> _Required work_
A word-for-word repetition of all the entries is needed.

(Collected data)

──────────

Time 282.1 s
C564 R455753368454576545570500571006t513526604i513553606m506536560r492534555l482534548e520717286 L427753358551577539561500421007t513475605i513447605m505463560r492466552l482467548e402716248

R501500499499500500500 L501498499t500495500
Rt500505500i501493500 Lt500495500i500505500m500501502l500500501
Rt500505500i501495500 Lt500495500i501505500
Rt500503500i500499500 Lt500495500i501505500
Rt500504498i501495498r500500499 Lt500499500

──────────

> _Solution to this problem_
Time 282.1 s
C564 R455753368454576545570500571006t513526604i513553606m506536560r492534555l482534548e520717286 L427753358551577539561500421007t513475605i513447605m505463560r492466552l482467548e402716248

R501500499499500500500 L501498499t500495500
Rt500505500i501493500 Lt500495500i500505500m500501502l500500501
Rt500505500i501495500 Lt500495500i501505500
Rt500503500i500499500 Lt500495500i501505500
Rt500504498i501495498r500500499 Lt500499500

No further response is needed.